Broad Web Hack Hits Thousands of Servers

By Michael Santo
Editor-in-Chief, RealTechNews

Kaspersky Labs warned on Friday that hackers have launched a huge Internet hacking effort, posting malicious links on as many as 10,000 servers. The end result of the hack is that surfers may end up at a malicious server located in China, vvexe.com. Exploits are then used to launch an attack on the user’s machine.

Norton Safe Web and StopBadWare.org have reports on that site.
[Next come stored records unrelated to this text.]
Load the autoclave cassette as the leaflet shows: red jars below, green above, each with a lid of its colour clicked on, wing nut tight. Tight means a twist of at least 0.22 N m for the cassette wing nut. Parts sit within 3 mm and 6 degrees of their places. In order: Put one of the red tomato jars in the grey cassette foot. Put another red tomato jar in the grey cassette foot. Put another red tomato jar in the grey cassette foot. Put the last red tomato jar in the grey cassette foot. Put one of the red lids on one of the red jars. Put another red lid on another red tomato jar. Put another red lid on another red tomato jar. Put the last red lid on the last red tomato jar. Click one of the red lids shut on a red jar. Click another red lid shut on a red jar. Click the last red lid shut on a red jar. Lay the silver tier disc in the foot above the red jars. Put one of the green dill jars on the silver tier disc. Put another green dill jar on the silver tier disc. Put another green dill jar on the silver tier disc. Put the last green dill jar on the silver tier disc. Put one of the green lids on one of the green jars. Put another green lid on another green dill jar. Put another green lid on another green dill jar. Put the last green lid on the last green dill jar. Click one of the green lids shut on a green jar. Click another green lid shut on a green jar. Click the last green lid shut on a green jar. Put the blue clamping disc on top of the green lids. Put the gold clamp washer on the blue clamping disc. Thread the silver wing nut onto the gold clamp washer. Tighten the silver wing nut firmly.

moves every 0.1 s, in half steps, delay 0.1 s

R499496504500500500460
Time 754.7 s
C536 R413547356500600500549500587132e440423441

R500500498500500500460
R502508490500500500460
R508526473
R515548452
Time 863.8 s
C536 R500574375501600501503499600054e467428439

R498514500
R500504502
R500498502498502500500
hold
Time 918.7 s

Once again, if you’re patched, and have up-to-date antivirus and security software, you would probably be safe from surfing to one of these sites. One question is: how are the websites being compromised, and Kaspersky hasn’t managed to determine that yet. An earlier attack this year affected 1.5 million servers, so in comparison this is small, but the attack has just begun, Kaspersky warned.

How do the attacks work?

The attackers add a tag to the html of hacked sites.

The link leads to Java Script located on one of six servers – these servers act as gateways for further redirecting of requests. We’ve identified six of these gateways and they’ve been added to the blacklist in our antivirus:

• armsart.com
• acglgoa.com
• idea21.org
• yrwap.cn
• s4d.in
• dbios.org

Visiting one of the sites results in a secret redirect to a malicious server called vvexe.com which is located in China. Exploits are then used to launch an attack on the user’s machine.

If your machine is vulnerable to even one of these exploits, then it’ll be infected by another malicious program, Trojan-Downloader.Win32.Hah.a.

This Trojan is able to download yet more malicious programs – and details of these programs are in a dedicated configuration file on the vvexe.com site.

Today, we’ve seen three malicious programs being downloaded:

Trojan-GameThief.Win32.WOW.cer – a Trojan designed to steal account data from World of Warcraft accounts

Trojan-Spy.Win32.Pophot.gen – another spy program which steals data and also tries to delete a whole range of antivirus solutions
Trojan.Win32.Agent.alzv – this Trojan downloads yet more Trojan spy programs: Trojan-PSW.Win32.Delf.ctw,
Trojan-PSW.Win32.Delf.ctx,
Trojan-PSW.Win32.Delf.cty.

As I said, Kaspersky still has not determined how the sites are being compromised, but there are two scenarios which they say are the most likely: using SQL injection or using accounts to the sites which had already been stolen. They also noted that one common factor is that the majority of the hacked sites run on some type of ASP engine.